The price for grade R domestic French lamb at Rungis market peaked after Easter at €7.20 per kg in the week ended 15 April, up 13 per cent since the start of the year. Prices this Easter were around three per cent higher on the previous year led by stronger demand. Prices of domestic product have been higher this year partly because of reduced availability. Lamb slaughterings in January to April 2012 down around four per cent on the same period last year in spite of the decline in net exports. The imported lamb price also peaked in the same week at €6.30 per kg having risen 17 per cent since the start of the year. Domestic and imported prices have since fallen back following seasonal trends as well as weaker domestic demand to €6.40 per kg and €5.40 per kg respectively as of week ended 3 June 2012. The domestic lamb price was still marginally higher year on year at the beginning of June whereas the imported lamb price was down 11 per cent. The premium for domestic lamb over imported lamb has remained fairly constant so far in 2012 at around one euro per kg. In contrast, the premium in early summer last year had fallen to just 20 cents per kg when the imported price was pushed up by shortages but with higher domestic supplies.
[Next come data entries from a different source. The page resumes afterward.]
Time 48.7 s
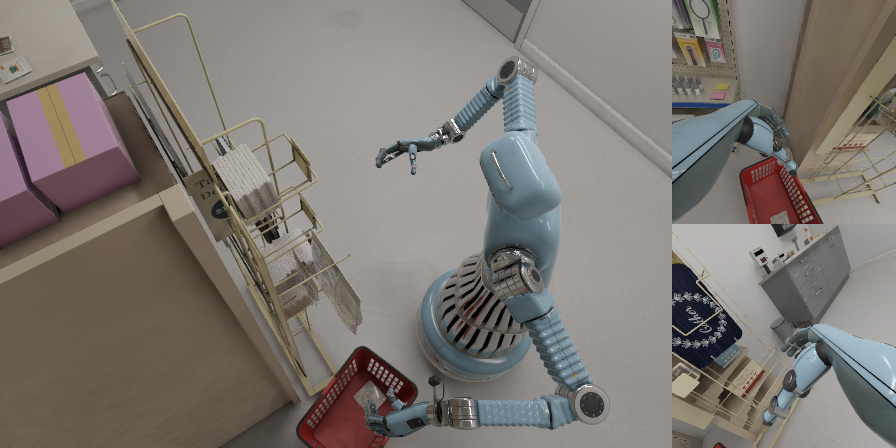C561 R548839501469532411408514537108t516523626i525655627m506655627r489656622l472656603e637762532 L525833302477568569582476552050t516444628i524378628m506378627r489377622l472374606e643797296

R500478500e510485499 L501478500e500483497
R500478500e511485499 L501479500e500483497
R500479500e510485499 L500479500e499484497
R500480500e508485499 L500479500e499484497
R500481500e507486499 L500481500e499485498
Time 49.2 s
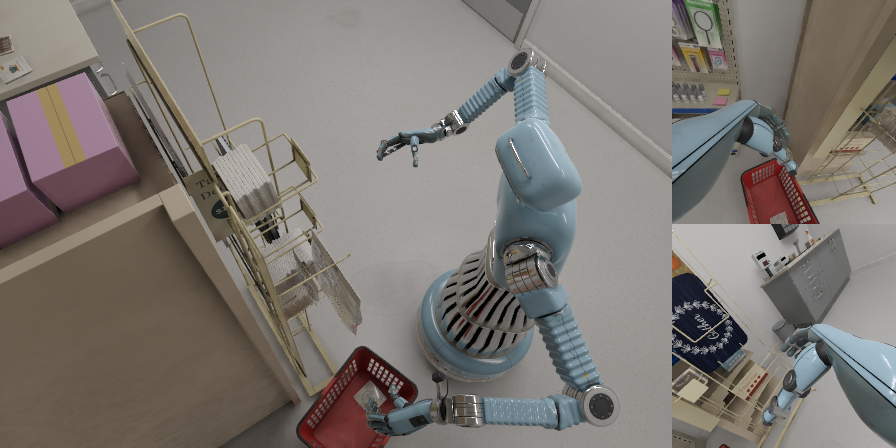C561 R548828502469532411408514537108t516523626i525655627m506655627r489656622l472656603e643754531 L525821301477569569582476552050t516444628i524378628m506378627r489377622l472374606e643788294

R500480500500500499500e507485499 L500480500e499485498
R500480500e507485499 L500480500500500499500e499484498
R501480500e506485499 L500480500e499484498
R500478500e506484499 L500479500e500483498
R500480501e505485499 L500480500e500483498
South American beef export prices falling back

South American export prices for chilled and frozen have fallen back since last autumn based on data from the Ministry of Agriculture, Livestock and Fisheries in Argentina. This has been mainly due to an easing in global demand for beef as a result of the uncertain economic environment which has also affected Australia, a major competitor to South American suppliers. This is despite the fact that supplies of South American beef remain tight with little change in production in the region and steady domestic demand. In the first quarter of 2012 combined exports of chilled and frozen beef from the four Mercosur countries (Argentina, Brazil, Paraguay and Uruguay) were down seven per cent compared with a year earlier while the overall average price was one per cent lower. For countries such as Brazil and to lesser extent Uruguay, an easing back in their exchange rates against the dollar in recent months has also enabled exporters to reduce their prices. In contrast the Argentine real has strengthened.

In Brazil the average export price of chilled and frozen beef in January to March 2012 was unchanged on a year earlier at US$4,876 per tonne while volumes were down six per cent. Prices were down seven per cent compared with the August to November period when prices were at their peak as exporters found markets particularly difficult at the beginning of this year.
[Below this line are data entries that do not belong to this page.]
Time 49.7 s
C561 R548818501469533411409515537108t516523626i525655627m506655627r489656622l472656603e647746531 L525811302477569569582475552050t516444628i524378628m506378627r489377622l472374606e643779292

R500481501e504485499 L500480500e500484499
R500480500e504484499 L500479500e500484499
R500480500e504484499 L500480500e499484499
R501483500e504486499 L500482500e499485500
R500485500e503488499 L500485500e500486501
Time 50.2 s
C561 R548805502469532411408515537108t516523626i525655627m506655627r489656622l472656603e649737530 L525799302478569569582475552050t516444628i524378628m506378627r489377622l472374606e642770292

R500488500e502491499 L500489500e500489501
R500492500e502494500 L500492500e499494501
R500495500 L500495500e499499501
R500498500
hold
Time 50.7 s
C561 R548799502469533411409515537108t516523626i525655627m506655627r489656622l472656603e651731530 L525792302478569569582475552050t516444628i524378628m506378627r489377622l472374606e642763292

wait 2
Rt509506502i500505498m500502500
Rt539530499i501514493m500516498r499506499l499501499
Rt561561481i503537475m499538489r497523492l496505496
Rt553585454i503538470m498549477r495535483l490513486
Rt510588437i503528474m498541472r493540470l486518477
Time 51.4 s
In Argentina shipments continue to be constrained by government restrictions on exports in order to prevent domestic beef price inflation, with year on year volumes declining by 22 per cent in the first quarter of 2012. The average export price was up five per cent compared with the first quarter of 2011, although by March 2012, at US$7,753 per tonne, it was down 22 per cent compared with the peak level of November 2011. Volume shipments to the EU under the Hilton Beef Quota have been lower than a year earlier due to delays in issuing licences by the Argentine authorities, which will have contributed to prices not being as high than might otherwise have been the case.

In the first quarter of 2012 Uruguayan export volumes were almost twice as high as those from Argentina. They were also up 11 per cent year on year in the first quarter of 2012. The average export price was up two per cent at US$5,710 per tonne but still down seven per cent compared with the peak level of last November.

Helped by the steady domestic demand, cattle prices have remained firm in Argentina with the steer price even moving up in recent months. The March 2012 steer price at Liniers market was up seven per cent year on year and eight per cent higher than in November 2011 in contrast to the decline in the export price. In Brazil the Rio Grande do Sul price for steers in March 2012 was down eight per cent on a year earlier, while in Uruguay it was three per cent lower.